Just when you thought things couldn't get any wilder for cannabis stocks, it does.
Following a miserable 2019 that saw the North American marijuana industry succumb to a combination of supply issues (both shortages and bottlenecks), high tax rates, and a resilient black market that is unwilling to give up market share, 2020 has begun with a number of key management changes. Within just the past two weeks, two CEOs of brand-name pot stocks have headed for the exit.
Two brand-name pot stock CEOs are now gone
It began on Jan. 31, when MedMen Enterprises (OTC:MMNFF) CEO and co-founder Adam Bierman announced that he'd be stepping down. This was a move that was considered long overdue by Wall Street and shareholders, with MedMen's valuation having plunged by well over 90% since October 2018.
Although the vertically integrated multistate operator has offered glimpses of success, such as its longest-operating Southern California locations, which have rivaled Apple stores in terms of sales per square foot, MedMen's overzealous expansion efforts have led to ballooning operating expenses and unsustainable losses. In fiscal 2019, MedMen wound up losing almost $232 million on an operating basis -- and that was after a 30% reduction in selling, general, and administrative expenses between the beginning and end of the fiscal year.

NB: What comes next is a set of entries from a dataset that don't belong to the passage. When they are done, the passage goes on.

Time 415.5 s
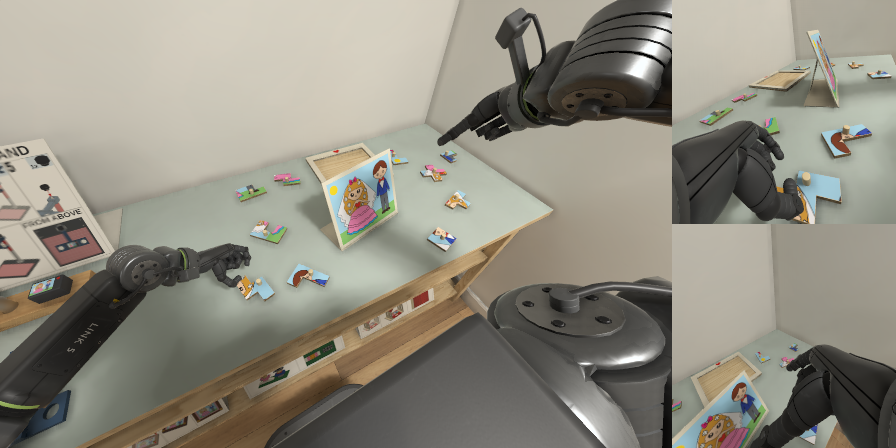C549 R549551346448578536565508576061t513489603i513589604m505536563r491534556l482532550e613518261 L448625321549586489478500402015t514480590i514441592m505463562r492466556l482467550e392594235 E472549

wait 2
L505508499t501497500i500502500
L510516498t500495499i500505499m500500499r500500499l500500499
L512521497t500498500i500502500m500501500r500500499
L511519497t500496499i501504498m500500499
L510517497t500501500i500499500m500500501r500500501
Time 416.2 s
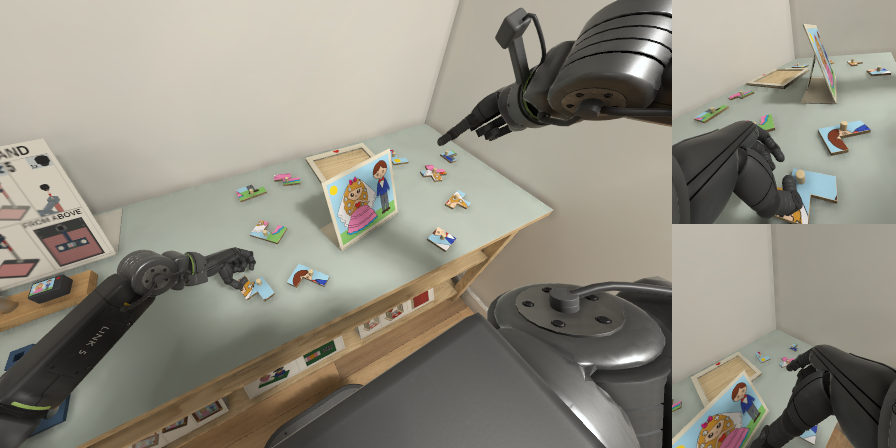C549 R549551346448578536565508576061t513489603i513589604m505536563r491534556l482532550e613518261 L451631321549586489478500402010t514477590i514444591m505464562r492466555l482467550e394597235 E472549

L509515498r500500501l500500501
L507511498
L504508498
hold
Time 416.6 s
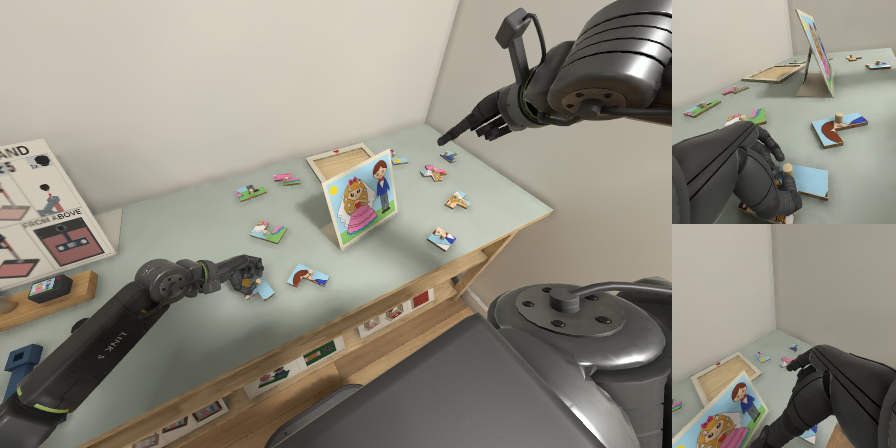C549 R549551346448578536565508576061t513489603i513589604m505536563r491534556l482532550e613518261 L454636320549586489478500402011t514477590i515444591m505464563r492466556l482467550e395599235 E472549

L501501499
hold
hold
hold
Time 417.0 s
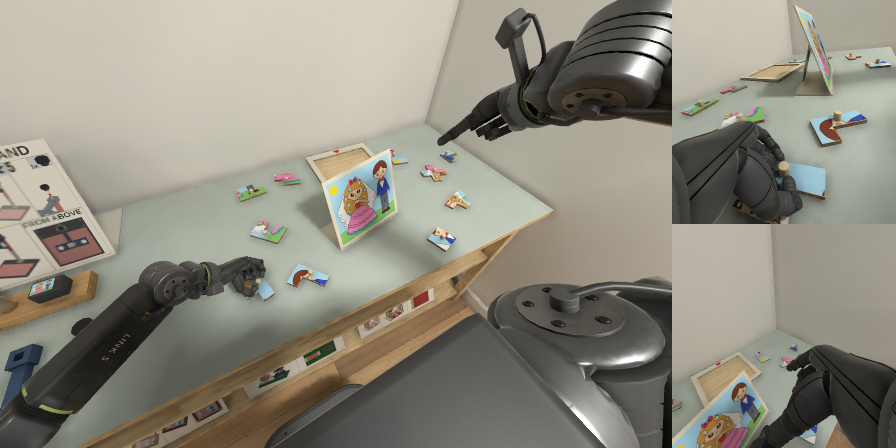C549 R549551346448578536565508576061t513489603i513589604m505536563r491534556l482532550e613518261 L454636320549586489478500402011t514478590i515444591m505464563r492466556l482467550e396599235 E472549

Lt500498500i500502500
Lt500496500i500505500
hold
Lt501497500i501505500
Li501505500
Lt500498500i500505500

MedMen is also facing a serious cash crunch. The company recently admitted to attempting to pay off its vendors with its own common stock. This comes after management noted that the final $115 million in financing of the up to $280 million pledged from private equity firm Gotham Green Partners is no longer accessible. It was definitely time for Bierman to step aside.
Next, on Feb. 6, we witnessed Aurora Cannabis (NYSE:ACB) CEO Terry Booth announce his plans to step down and retire. The most popular pot stock may not be in dire straits like MedMen, but its share price has declined by well over 80% since mid-March 2019.
Booth led an aggressive campaign that saw Aurora Cannabis snatch up more than a dozen companies over a three-year stretch and become a leader in both peak estimated output and international presence. However, with supply issues rearing their head in Canada, Aurora is having to backpedal on its expansion plans at a breakneck pace. It's idled construction at both Aurora Sun in Alberta and Aurora Nordic 2 in Denmark, intends to sell its Exeter greenhouse, and announced plans to take major property & plant equipment and goodwill writedowns.
There are also genuine concerns that Aurora's overextended balance sheet may not be able to recover from its overzealous spending. Even with its debt covenants now restructured, achieving positive EBITDA by fiscal Q1 2021 is no guarantee. Booth's departure is something Aurora Cannabis (and its shareholders) definitely needed.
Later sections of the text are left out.